To think, she had an entire bookshelf’s worth of Wolf Banefoot books at home, and none of them had prepared her for this. But she could hardly expect stories about the greatest halfling hero to wax poetic about the very goblins he was fighting.

Speaking of: was this goblin going to fight her?

The goblin was still frozen in a strange half-crouch, their muscles pulled bowstring-taut beneath the gray weight of their cloak. While one hand gripped the curve of an immense tree root, the other extended behind them, palm flat and out, almost as if they were telling someone to wait.
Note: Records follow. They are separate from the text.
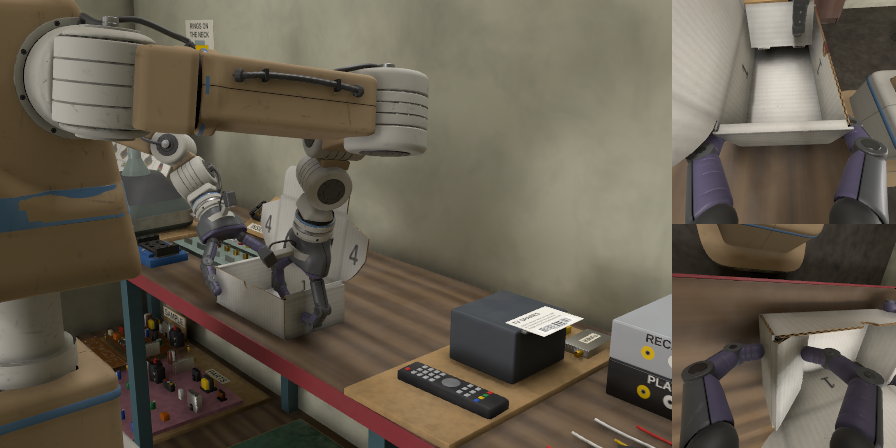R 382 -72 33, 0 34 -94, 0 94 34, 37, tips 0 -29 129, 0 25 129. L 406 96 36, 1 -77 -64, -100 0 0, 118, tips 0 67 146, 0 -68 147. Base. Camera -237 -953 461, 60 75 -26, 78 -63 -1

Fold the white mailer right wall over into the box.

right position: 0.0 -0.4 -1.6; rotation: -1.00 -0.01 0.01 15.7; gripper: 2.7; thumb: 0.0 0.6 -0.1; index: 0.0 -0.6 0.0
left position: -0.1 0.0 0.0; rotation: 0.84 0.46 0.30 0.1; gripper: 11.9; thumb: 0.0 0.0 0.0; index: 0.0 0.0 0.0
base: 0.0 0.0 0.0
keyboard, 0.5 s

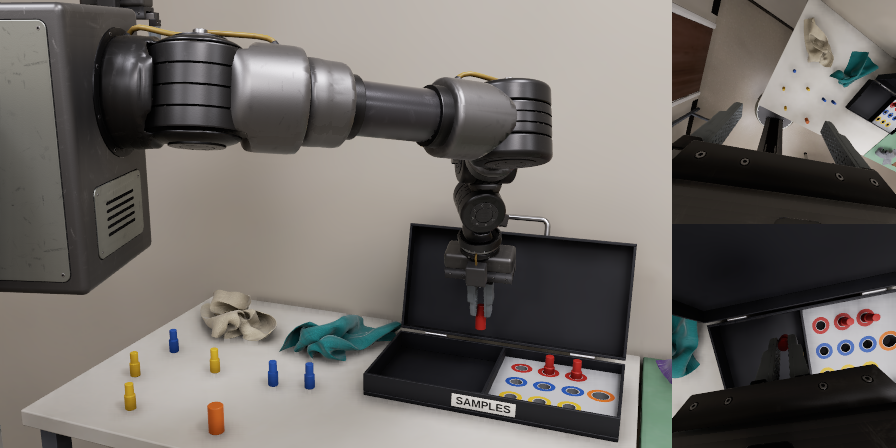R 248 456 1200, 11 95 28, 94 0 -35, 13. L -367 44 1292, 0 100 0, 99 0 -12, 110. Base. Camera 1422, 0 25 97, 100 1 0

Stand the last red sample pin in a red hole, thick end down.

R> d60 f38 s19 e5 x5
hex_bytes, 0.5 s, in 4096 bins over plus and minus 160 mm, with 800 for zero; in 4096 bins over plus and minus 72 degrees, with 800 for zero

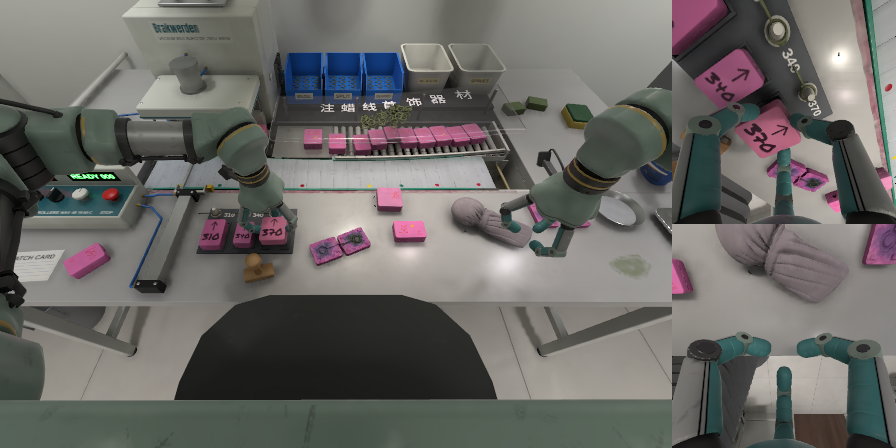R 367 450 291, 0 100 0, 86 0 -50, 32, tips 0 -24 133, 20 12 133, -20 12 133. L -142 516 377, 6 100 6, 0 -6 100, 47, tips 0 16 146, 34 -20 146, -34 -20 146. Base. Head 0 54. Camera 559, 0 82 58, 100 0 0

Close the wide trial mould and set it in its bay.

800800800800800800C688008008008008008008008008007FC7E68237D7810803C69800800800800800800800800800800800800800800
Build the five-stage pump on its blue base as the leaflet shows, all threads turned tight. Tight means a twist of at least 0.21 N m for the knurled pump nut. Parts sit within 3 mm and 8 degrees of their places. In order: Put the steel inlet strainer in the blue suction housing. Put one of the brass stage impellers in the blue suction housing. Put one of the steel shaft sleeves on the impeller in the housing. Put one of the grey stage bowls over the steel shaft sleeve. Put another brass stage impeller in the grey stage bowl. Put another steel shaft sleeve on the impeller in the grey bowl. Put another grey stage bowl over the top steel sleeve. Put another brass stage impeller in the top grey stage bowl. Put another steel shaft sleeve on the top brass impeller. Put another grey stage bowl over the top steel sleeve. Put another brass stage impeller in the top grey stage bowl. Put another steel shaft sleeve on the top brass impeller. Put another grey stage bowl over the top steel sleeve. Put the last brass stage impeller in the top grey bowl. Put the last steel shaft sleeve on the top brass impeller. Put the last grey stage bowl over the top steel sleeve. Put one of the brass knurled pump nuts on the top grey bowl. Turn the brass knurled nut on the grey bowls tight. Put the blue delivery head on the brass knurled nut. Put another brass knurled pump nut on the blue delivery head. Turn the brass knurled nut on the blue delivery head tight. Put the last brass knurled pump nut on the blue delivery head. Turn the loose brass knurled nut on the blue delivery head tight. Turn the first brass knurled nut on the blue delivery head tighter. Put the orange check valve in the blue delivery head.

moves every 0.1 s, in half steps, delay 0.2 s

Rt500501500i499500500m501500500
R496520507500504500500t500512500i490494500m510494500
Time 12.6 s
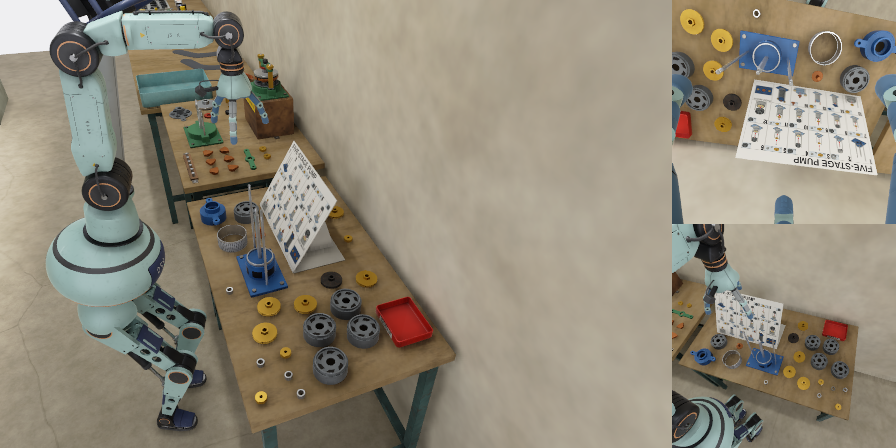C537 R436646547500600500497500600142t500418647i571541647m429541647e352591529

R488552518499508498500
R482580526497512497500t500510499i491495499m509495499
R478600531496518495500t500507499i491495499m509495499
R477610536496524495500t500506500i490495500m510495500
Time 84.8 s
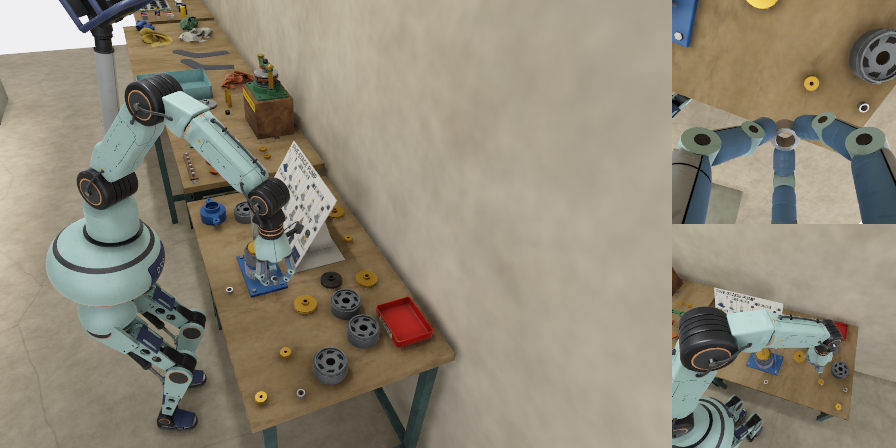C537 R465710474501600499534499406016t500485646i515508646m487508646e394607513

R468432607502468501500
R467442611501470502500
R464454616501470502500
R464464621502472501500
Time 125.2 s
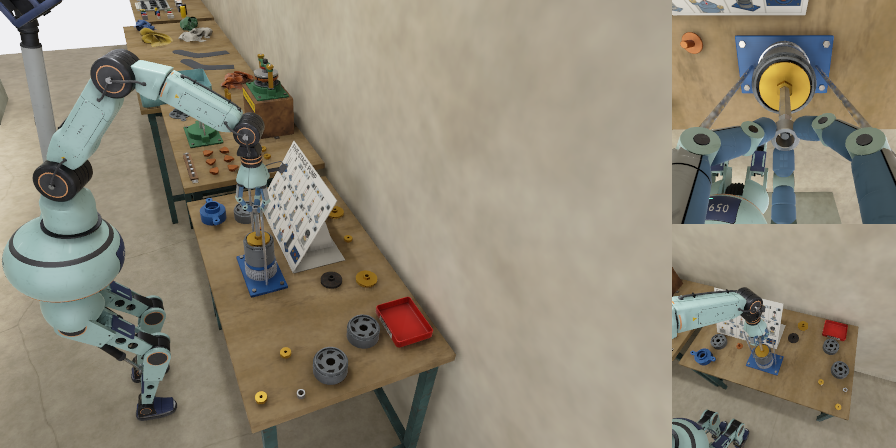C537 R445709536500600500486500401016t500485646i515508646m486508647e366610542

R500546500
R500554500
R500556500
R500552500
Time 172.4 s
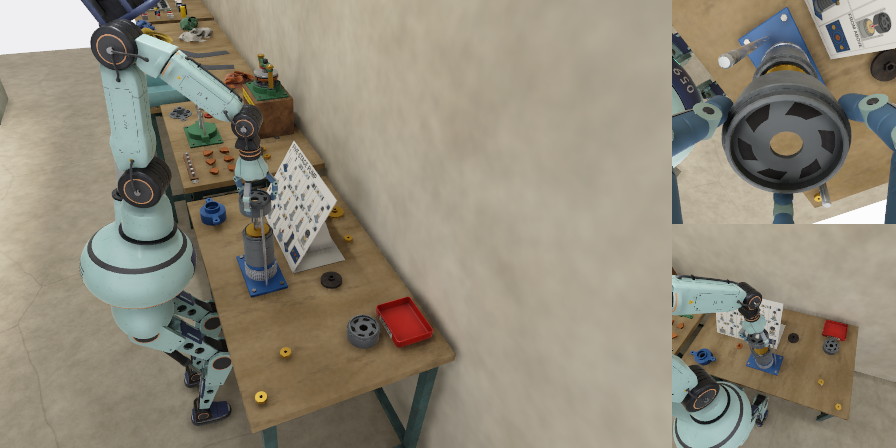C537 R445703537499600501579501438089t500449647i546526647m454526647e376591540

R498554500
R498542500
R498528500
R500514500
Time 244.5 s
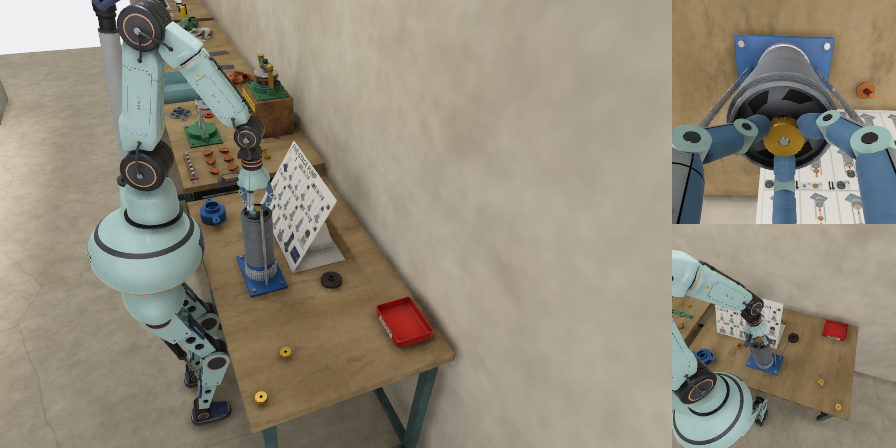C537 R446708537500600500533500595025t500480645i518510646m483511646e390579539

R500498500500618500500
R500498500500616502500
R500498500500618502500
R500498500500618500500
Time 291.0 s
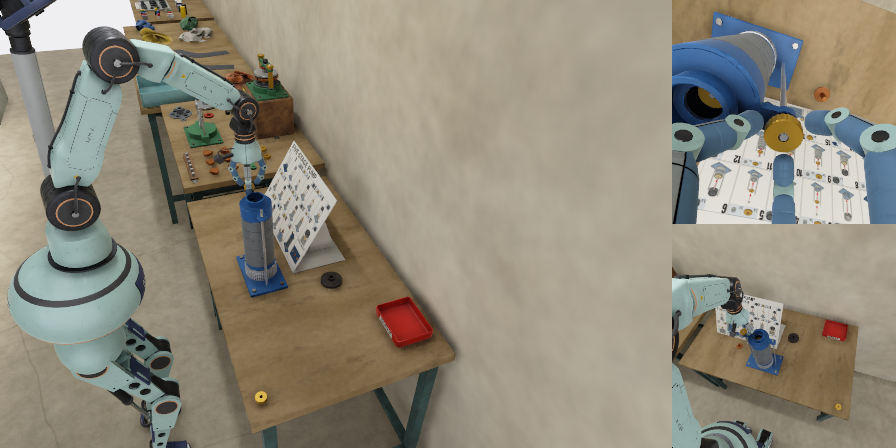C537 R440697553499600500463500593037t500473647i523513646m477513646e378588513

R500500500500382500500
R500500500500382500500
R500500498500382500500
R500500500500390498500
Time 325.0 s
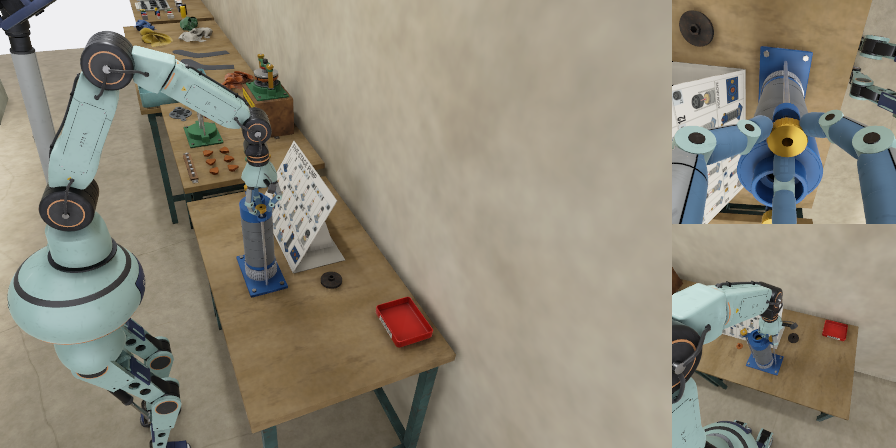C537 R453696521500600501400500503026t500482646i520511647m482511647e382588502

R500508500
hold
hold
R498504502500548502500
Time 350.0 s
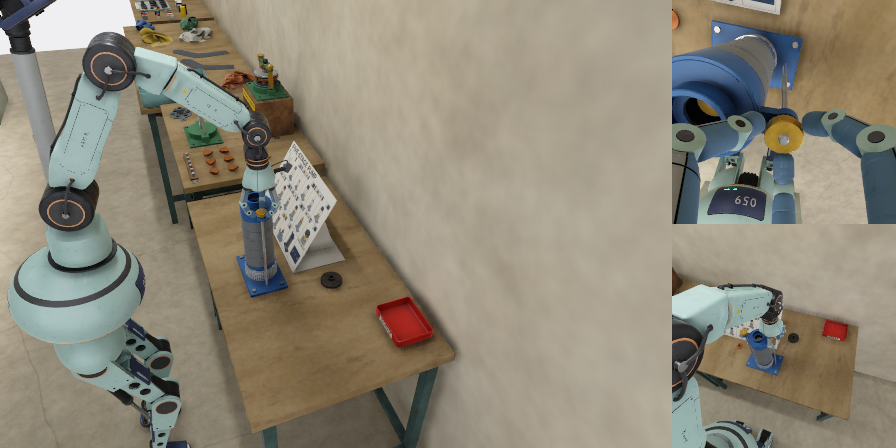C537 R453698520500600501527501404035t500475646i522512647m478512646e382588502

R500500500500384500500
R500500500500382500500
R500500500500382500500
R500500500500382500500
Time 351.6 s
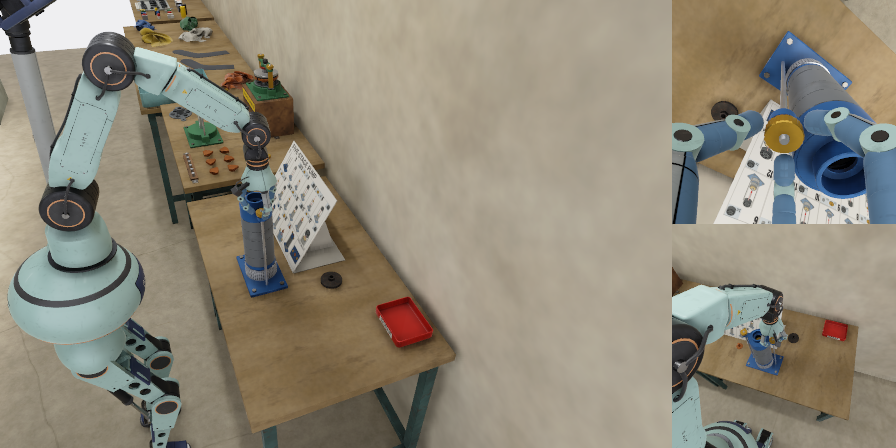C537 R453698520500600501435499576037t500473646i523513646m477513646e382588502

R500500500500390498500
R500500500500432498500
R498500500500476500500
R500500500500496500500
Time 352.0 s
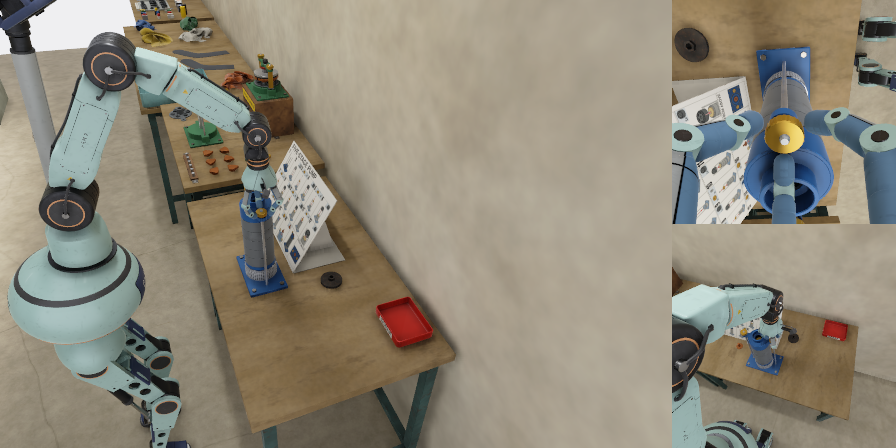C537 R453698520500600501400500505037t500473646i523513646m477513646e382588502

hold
But who? Pansy sucked in a sharp breath, panic squeezing around her throat like a vice.

Her gaze swiveled away from the goblin, searching, instead, beyond.

There, she found not another goblin as she’d feared, but a familiar thief, pink and potbellied, its head cocked slightly to one side. A goblin’s accomplice. Of course.

Had the goblin stolen the pig? she wondered, only to nearly scoff at herself for having deigned to ask such a silly question. They were a goblin. Surely, that was answer enough.

No sooner had Pansy glimpsed the creature than the goblin left cover and came back into her line of sight. Don’t you dare, blazed the silent accusation, knife-bright behind a tangled veil of moss-dark hair. No words had been spoken. Yet Pansy heard them all the same.

“I’m not going to hurt your pig,” she snapped, the hot swell of her own indignation shattering the uneasy silence between them. “I came out here to gather some ingredients. That’s all.”

A beat. Just long enough for the goblin’s long ears to unpin from their skull. “I didn’t know halflings foraged.” Their voice was surprisingly soft – almost pleasantly so – but oddly devoid of inflection, particularly when compared to the way Pansy’s neighbors in Haverow spoke.